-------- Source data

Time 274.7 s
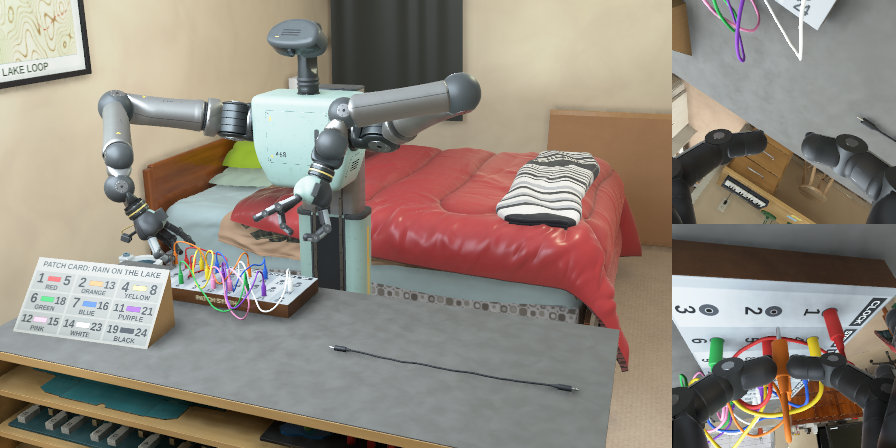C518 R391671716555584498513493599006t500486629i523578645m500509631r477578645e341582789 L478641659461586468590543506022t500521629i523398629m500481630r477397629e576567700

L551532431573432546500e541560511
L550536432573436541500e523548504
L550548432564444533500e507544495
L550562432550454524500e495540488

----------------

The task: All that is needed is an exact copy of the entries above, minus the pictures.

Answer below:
Time 274.7 s
C518 R391671716555584498513493599006t500486629i523578645m500509631r477578645e341582789 L478641659461586468590543506022t500521629i523398629m500481630r477397629e576567700

L551532431573432546500e541560511
L550536432573436541500e523548504
L550548432564444533500e507544495
L550562432550454524500e495540488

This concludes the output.